Lastly, with the possibility of a national economic recession increasing, it is important to note that the Hawaiʻi economy weathered the great financial recession better than most states. Hawaiʻi's single-family median home price fell 11% between 2008 and 2011, compared to a 24% decline nationally. Additionally, Hawaiʻi's unemployment rate peaked at 7% in 2009, whereas nationally it rose to 10% during the same time period. With Hawaiʻi's continued strength, we anticipate Hawaiʻi will again outperform the rest of the nation during this cycle. Now I'll turn it over to Catherine, our Executive Vice Chair, to provide additional updates on our company. Catherine.
Thank you, Paul. Following on to Paul's remarks, with Hawaiʻi's economic strength and our solid balance sheet, we believe Central Pacific is well-positioned for a potential economic downturn.
Our asset quality continues to be very strong, with non-performing assets to total assets remaining at 7 basis points as of June 30th. Additionally, total criticized loans were less than 2% of total loans. Our net charge-offs remain low at $1 million for the second quarter. Another key point to note is that our loan portfolio today is much more diversified across product lines and industries compared to our portfolio prior to the Great Recession. Additionally, our construction portfolio was nearly 30% of total loans in 2008, compared to just 3% of total loans today. We have maintained solid risk management discipline and are committed to supporting our clients and community.
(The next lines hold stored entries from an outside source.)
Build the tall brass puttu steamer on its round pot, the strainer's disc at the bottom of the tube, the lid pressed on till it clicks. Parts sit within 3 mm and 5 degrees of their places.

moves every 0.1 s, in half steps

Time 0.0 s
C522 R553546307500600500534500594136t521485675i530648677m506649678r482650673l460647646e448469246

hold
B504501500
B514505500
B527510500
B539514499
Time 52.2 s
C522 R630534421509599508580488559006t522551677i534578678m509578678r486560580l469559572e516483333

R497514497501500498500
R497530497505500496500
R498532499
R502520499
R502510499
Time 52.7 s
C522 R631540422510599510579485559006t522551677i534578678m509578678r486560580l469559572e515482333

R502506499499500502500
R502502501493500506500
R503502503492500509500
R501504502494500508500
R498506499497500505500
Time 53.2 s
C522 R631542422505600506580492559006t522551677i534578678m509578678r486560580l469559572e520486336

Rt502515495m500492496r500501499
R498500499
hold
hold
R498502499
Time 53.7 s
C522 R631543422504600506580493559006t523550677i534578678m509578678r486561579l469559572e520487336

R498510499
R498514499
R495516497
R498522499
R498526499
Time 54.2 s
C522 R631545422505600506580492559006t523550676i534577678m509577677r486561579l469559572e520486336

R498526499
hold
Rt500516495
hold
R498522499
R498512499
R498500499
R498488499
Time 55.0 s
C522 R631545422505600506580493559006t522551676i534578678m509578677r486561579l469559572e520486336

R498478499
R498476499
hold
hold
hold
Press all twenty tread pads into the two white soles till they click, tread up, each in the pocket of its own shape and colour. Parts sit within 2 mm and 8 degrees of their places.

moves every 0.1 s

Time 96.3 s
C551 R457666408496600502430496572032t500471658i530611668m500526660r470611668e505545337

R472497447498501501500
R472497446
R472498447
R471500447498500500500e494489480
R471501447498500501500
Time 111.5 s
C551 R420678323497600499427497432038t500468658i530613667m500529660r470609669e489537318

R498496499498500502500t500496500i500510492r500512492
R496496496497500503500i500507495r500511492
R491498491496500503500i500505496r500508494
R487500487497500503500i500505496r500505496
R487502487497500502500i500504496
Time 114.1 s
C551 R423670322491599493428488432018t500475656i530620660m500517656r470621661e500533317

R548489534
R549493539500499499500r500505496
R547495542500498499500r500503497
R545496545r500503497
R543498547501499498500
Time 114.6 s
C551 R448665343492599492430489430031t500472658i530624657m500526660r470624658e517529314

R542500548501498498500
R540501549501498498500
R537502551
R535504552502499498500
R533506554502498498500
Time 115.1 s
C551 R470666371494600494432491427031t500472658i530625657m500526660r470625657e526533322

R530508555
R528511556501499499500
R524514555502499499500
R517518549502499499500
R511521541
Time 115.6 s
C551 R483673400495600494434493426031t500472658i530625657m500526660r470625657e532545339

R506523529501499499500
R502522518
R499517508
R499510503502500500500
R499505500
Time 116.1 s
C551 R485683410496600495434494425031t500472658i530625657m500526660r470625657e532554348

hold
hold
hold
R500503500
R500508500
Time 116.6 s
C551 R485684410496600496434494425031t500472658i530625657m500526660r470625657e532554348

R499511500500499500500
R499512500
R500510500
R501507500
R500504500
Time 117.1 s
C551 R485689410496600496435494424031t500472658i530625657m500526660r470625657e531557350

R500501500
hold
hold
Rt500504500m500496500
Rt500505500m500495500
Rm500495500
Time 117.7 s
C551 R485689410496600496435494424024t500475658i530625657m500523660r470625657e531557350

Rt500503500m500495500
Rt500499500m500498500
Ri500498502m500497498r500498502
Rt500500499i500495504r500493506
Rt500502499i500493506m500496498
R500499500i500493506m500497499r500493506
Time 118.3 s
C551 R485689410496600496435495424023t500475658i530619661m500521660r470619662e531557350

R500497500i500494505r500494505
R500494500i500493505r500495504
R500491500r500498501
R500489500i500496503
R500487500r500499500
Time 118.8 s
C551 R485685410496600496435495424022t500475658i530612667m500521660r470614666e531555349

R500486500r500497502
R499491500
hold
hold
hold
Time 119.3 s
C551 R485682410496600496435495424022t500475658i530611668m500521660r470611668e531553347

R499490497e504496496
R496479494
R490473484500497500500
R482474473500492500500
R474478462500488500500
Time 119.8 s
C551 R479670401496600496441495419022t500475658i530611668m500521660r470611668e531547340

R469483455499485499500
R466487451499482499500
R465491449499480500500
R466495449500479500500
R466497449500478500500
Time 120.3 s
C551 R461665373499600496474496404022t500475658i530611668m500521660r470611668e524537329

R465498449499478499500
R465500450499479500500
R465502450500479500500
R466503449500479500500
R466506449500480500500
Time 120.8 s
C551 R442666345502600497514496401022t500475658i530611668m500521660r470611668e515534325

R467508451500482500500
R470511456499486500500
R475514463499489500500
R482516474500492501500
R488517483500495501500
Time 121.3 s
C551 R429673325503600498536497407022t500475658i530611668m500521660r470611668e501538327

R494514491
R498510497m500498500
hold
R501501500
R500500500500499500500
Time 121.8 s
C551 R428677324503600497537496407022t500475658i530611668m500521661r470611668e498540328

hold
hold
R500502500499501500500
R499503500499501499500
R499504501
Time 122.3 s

Next, I'd like to share the really great news that it was announced last month.
We were pleased and honored to be named the number one best bank in Hawaiʻi by Forbes for 2022. The ratings were based on an independent survey of consumer satisfaction in the areas of digital and branch service, overall customer service, and trust in our institution. Just 2.7% of all banks in the nation made the list for best in state rankings. This recognition is a reflection of the hard work that our team of dedicated employees perform each and every day to serve our customer and community needs. I'd like now to turn the call over to Arnold Martines, our President and Chief Operating Officer. Arnold.
Thank you, Catherine. In the second quarter, through our successful business development efforts, our total loan portfolio increased by $127 million, or 2.5% sequential quarter, and 10% on an annualized basis. The growth was broad-based across most loan types, except for the C&I portfolio, which included decreases in PPP loans as that portfolio continues to wind down. We were successful in continuing to grow our residential mortgage and home equity portfolios by nearly $40 million during the quarter, despite the rising rate environment, due to our strength in the purchase market and key relationships with our real estate joint venture companies. During the second quarter, we continued our mainland diversification strategy with purchases of select consumer unsecured and auto portfolios from our established partners.
The purchases during the quarter were all within our established credit criteria and had a weighted average FICO score of 735. Our net growth in mainland consumer purchase loans was $46 million in the second quarter. As of June 30th, total mainland consumer unsecured and auto purchase loans were approximately 7% of total loans. We also continue to selectively participate in mainland commercial real estate or C&I loans. Our teams are focused on specific mainland markets, primarily on the West Coast, where we have built considerable experience and expertise. We believe these opportunities complement our Hawaii franchise nicely as it provides diversification and typically higher yields while fitting within our risk guidelines. We continue to target our total mainland loan portfolio at approximately 15% of total loans.
We have a healthy loan pipeline, and with our strong sales management discipline and outstanding team of relationship managers, we are expecting our positive loan growth trend to continue throughout the remainder of 2022. During the second quarter, core deposits grew $35 million or 0.6% from the prior quarter. Additionally, our average cost of total deposits in the second quarter held steady at just six basis points. Finally, Japan continues to be a key strategic focus area for us, given our strong relationships there. We have restarted travel to Japan for business development and will continue to visit regularly. Our Japan marketing efforts are doing well with our new Japanese website driving a significant increase in views, and soon we will be launching our online banking service in Japanese to further attract Japan customers to our bank.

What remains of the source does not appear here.